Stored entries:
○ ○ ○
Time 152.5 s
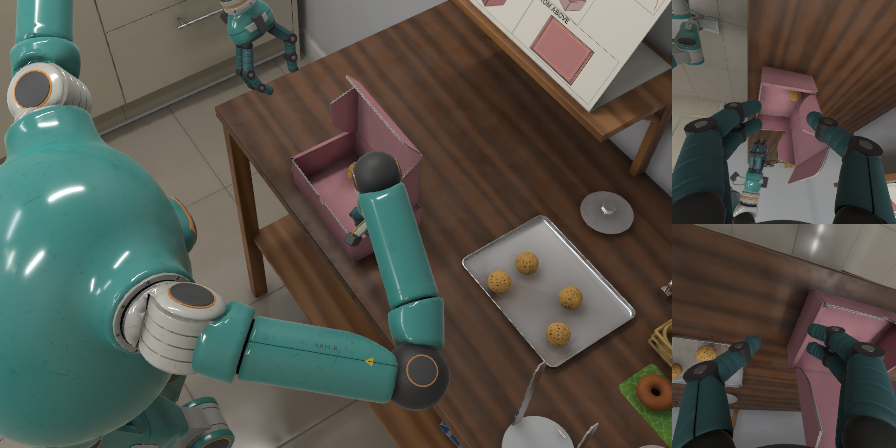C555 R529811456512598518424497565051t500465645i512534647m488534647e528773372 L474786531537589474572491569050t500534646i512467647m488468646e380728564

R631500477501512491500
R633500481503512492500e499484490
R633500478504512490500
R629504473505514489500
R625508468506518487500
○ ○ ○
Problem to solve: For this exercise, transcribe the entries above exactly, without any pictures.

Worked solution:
Time 152.5 s
C555 R529811456512598518424497565051t500465645i512534647m488534647e528773372 L474786531537589474572491569050t500534646i512467647m488468646e380728564

R631500477501512491500
R633500481503512492500e499484490
R633500478504512490500
R629504473505514489500
R625508468506518487500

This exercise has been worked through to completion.